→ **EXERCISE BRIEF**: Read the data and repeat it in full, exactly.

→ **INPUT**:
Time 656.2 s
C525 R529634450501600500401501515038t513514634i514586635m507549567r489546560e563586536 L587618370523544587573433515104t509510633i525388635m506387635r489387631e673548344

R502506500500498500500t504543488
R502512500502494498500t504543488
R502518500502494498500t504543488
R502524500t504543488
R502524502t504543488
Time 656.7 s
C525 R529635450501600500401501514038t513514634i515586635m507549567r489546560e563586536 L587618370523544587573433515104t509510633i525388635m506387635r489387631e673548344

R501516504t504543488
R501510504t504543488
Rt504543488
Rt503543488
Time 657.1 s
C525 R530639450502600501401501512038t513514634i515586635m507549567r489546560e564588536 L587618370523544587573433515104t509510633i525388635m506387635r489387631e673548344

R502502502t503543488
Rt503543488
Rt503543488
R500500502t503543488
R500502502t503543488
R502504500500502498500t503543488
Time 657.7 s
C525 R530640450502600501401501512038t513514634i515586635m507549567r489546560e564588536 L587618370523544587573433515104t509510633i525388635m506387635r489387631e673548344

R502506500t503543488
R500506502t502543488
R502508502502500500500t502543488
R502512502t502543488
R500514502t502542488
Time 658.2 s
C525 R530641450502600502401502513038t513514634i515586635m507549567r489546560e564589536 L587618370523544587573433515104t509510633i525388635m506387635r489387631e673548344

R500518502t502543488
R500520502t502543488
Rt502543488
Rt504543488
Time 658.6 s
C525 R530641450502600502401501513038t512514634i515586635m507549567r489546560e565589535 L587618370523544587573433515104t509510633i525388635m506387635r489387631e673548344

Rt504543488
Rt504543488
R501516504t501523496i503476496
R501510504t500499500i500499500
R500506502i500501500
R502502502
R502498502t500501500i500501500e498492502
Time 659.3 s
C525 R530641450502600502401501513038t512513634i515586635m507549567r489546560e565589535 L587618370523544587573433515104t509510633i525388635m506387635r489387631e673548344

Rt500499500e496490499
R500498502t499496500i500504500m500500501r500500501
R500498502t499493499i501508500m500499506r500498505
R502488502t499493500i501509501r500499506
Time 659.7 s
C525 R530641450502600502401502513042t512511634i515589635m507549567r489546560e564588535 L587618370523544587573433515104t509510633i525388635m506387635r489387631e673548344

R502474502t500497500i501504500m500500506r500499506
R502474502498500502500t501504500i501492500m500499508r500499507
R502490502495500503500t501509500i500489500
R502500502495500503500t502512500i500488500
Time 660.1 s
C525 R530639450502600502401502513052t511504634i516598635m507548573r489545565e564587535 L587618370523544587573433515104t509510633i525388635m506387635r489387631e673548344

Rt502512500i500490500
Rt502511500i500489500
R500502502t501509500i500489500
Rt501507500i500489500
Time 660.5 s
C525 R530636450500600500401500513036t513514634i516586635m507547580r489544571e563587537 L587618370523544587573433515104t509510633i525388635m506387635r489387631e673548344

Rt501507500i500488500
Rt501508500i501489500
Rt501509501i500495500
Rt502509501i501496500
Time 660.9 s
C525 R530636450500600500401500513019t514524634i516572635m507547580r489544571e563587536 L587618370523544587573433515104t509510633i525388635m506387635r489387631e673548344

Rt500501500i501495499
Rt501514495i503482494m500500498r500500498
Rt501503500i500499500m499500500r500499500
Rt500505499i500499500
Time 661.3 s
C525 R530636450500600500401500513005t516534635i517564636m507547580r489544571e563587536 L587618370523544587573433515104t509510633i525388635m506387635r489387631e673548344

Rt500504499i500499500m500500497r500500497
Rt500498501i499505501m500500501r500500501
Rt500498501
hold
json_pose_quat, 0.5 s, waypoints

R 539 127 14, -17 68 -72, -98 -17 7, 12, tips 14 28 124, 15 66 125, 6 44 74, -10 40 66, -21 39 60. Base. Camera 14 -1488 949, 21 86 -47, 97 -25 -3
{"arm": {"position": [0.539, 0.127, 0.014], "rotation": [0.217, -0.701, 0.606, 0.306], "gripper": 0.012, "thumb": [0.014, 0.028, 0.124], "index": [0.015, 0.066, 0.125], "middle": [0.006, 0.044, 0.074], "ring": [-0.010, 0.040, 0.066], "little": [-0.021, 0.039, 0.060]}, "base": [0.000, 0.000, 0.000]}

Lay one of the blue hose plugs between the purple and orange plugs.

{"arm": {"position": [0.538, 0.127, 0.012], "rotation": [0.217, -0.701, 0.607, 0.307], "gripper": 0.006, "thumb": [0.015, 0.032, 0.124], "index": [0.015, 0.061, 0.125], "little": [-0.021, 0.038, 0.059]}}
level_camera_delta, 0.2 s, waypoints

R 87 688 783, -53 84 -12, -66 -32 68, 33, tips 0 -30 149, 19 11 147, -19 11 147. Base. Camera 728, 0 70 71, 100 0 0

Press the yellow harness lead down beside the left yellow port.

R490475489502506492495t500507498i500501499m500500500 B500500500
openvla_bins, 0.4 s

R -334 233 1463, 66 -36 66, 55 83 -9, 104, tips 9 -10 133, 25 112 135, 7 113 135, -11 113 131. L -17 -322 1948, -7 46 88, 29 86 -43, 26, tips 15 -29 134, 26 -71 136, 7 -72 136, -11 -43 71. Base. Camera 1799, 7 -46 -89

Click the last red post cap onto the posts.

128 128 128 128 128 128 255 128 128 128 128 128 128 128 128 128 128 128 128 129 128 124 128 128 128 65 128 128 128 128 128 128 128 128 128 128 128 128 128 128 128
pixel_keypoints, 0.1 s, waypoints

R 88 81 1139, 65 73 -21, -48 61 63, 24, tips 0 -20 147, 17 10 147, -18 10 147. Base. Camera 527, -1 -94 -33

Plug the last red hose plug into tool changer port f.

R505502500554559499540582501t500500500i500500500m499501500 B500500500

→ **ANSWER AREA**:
Time 656.2 s
C525 R529634450501600500401501515038t513514634i514586635m507549567r489546560e563586536 L587618370523544587573433515104t509510633i525388635m506387635r489387631e673548344

R502506500500498500500t504543488
R502512500502494498500t504543488
R502518500502494498500t504543488
R502524500t504543488
R502524502t504543488
Time 656.7 s
C525 R529635450501600500401501514038t513514634i515586635m507549567r489546560e563586536 L587618370523544587573433515104t509510633i525388635m506387635r489387631e673548344

R501516504t504543488
R501510504t504543488
Rt504543488
Rt503543488
Time 657.1 s
C525 R530639450502600501401501512038t513514634i515586635m507549567r489546560e564588536 L587618370523544587573433515104t509510633i525388635m506387635r489387631e673548344

R502502502t503543488
Rt503543488
Rt503543488
R500500502t503543488
R500502502t503543488
R502504500500502498500t503543488
Time 657.7 s
C525 R530640450502600501401501512038t513514634i515586635m507549567r489546560e564588536 L587618370523544587573433515104t509510633i525388635m506387635r489387631e673548344

R502506500t503543488
R500506502t502543488
R502508502502500500500t502543488
R502512502t502543488
R500514502t502542488
Time 658.2 s
C525 R530641450502600502401502513038t513514634i515586635m507549567r489546560e564589536 L587618370523544587573433515104t509510633i525388635m506387635r489387631e673548344

R500518502t502543488
R500520502t502543488
Rt502543488
Rt504543488
Time 658.6 s
C525 R530641450502600502401501513038t512514634i515586635m507549567r489546560e565589535 L587618370523544587573433515104t509510633i525388635m506387635r489387631e673548344

Rt504543488
Rt504543488
R501516504t501523496i503476496
R501510504t500499500i500499500
R500506502i500501500
R502502502
R502498502t500501500i500501500e498492502
Time 659.3 s
C525 R530641450502600502401501513038t512513634i515586635m507549567r489546560e565589535 L587618370523544587573433515104t509510633i525388635m506387635r489387631e673548344

Rt500499500e496490499
R500498502t499496500i500504500m500500501r500500501
R500498502t499493499i501508500m500499506r500498505
R502488502t499493500i501509501r500499506
Time 659.7 s
C525 R530641450502600502401502513042t512511634i515589635m507549567r489546560e564588535 L587618370523544587573433515104t509510633i525388635m506387635r489387631e673548344

R502474502t500497500i501504500m500500506r500499506
R502474502498500502500t501504500i501492500m500499508r500499507
R502490502495500503500t501509500i500489500
R502500502495500503500t502512500i500488500
Time 660.1 s
C525 R530639450502600502401502513052t511504634i516598635m507548573r489545565e564587535 L587618370523544587573433515104t509510633i525388635m506387635r489387631e673548344

Rt502512500i500490500
Rt502511500i500489500
R500502502t501509500i500489500
Rt501507500i500489500
Time 660.5 s
C525 R530636450500600500401500513036t513514634i516586635m507547580r489544571e563587537 L587618370523544587573433515104t509510633i525388635m506387635r489387631e673548344

Rt501507500i500488500
Rt501508500i501489500
Rt501509501i500495500
Rt502509501i501496500
Time 660.9 s
C525 R530636450500600500401500513019t514524634i516572635m507547580r489544571e563587536 L587618370523544587573433515104t509510633i525388635m506387635r489387631e673548344

Rt500501500i501495499
Rt501514495i503482494m500500498r500500498
Rt501503500i500499500m499500500r500499500
Rt500505499i500499500
Time 661.3 s
C525 R530636450500600500401500513005t516534635i517564636m507547580r489544571e563587536 L587618370523544587573433515104t509510633i525388635m506387635r489387631e673548344

Rt500504499i500499500m500500497r500500497
Rt500498501i499505501m500500501r500500501
Rt500498501
hold
json_pose_quat, 0.5 s, waypoints

R 539 127 14, -17 68 -72, -98 -17 7, 12, tips 14 28 124, 15 66 125, 6 44 74, -10 40 66, -21 39 60. Base. Camera 14 -1488 949, 21 86 -47, 97 -25 -3
{"arm": {"position": [0.539, 0.127, 0.014], "rotation": [0.217, -0.701, 0.606, 0.306], "gripper": 0.012, "thumb": [0.014, 0.028, 0.124], "index": [0.015, 0.066, 0.125], "middle": [0.006, 0.044, 0.074], "ring": [-0.010, 0.040, 0.066], "little": [-0.021, 0.039, 0.060]}, "base": [0.000, 0.000, 0.000]}

Lay one of the blue hose plugs between the purple and orange plugs.

{"arm": {"position": [0.538, 0.127, 0.012], "rotation": [0.217, -0.701, 0.607, 0.307], "gripper": 0.006, "thumb": [0.015, 0.032, 0.124], "index": [0.015, 0.061, 0.125], "little": [-0.021, 0.038, 0.059]}}
level_camera_delta, 0.2 s, waypoints

R 87 688 783, -53 84 -12, -66 -32 68, 33, tips 0 -30 149, 19 11 147, -19 11 147. Base. Camera 728, 0 70 71, 100 0 0

Press the yellow harness lead down beside the left yellow port.

R490475489502506492495t500507498i500501499m500500500 B500500500
openvla_bins, 0.4 s

R -334 233 1463, 66 -36 66, 55 83 -9, 104, tips 9 -10 133, 25 112 135, 7 113 135, -11 113 131. L -17 -322 1948, -7 46 88, 29 86 -43, 26, tips 15 -29 134, 26 -71 136, 7 -72 136, -11 -43 71. Base. Camera 1799, 7 -46 -89

Click the last red post cap onto the posts.

128 128 128 128 128 128 255 128 128 128 128 128 128 128 128 128 128 128 128 129 128 124 128 128 128 65 128 128 128 128 128 128 128 128 128 128 128 128 128 128 128
pixel_keypoints, 0.1 s, waypoints

R 88 81 1139, 65 73 -21, -48 61 63, 24, tips 0 -20 147, 17 10 147, -18 10 147. Base. Camera 527, -1 -94 -33

Plug the last red hose plug into tool changer port f.

R505502500554559499540582501t500500500i500500500m499501500 B500500500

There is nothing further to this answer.